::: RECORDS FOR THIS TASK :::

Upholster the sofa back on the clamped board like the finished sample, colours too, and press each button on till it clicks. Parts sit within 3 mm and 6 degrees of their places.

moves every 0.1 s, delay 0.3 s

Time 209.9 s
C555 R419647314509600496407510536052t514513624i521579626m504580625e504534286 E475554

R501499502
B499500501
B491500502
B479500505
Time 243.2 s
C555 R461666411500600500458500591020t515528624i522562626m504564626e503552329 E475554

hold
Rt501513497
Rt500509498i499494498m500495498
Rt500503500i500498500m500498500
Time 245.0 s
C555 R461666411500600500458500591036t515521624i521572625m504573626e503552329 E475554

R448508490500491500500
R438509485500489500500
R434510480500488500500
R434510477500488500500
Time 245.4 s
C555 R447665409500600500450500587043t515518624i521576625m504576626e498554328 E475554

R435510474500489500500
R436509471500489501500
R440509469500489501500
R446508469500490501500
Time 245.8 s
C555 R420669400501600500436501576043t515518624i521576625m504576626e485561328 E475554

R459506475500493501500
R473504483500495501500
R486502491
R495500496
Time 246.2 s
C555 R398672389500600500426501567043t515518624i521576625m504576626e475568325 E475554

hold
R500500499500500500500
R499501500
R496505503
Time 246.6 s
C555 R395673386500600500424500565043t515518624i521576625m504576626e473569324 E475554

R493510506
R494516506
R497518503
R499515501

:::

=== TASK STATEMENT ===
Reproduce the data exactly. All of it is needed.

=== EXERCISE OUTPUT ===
Upholster the sofa back on the clamped board like the finished sample, colours too, and press each button on till it clicks. Parts sit within 3 mm and 6 degrees of their places.

moves every 0.1 s, delay 0.3 s

Time 209.9 s
C555 R419647314509600496407510536052t514513624i521579626m504580625e504534286 E475554

R501499502
B499500501
B491500502
B479500505
Time 243.2 s
C555 R461666411500600500458500591020t515528624i522562626m504564626e503552329 E475554

hold
Rt501513497
Rt500509498i499494498m500495498
Rt500503500i500498500m500498500
Time 245.0 s
C555 R461666411500600500458500591036t515521624i521572625m504573626e503552329 E475554

R448508490500491500500
R438509485500489500500
R434510480500488500500
R434510477500488500500
Time 245.4 s
C555 R447665409500600500450500587043t515518624i521576625m504576626e498554328 E475554

R435510474500489500500
R436509471500489501500
R440509469500489501500
R446508469500490501500
Time 245.8 s
C555 R420669400501600500436501576043t515518624i521576625m504576626e485561328 E475554

R459506475500493501500
R473504483500495501500
R486502491
R495500496
Time 246.2 s
C555 R398672389500600500426501567043t515518624i521576625m504576626e475568325 E475554

hold
R500500499500500500500
R499501500
R496505503
Time 246.6 s
C555 R395673386500600500424500565043t515518624i521576625m504576626e473569324 E475554

R493510506
R494516506
R497518503
R499515501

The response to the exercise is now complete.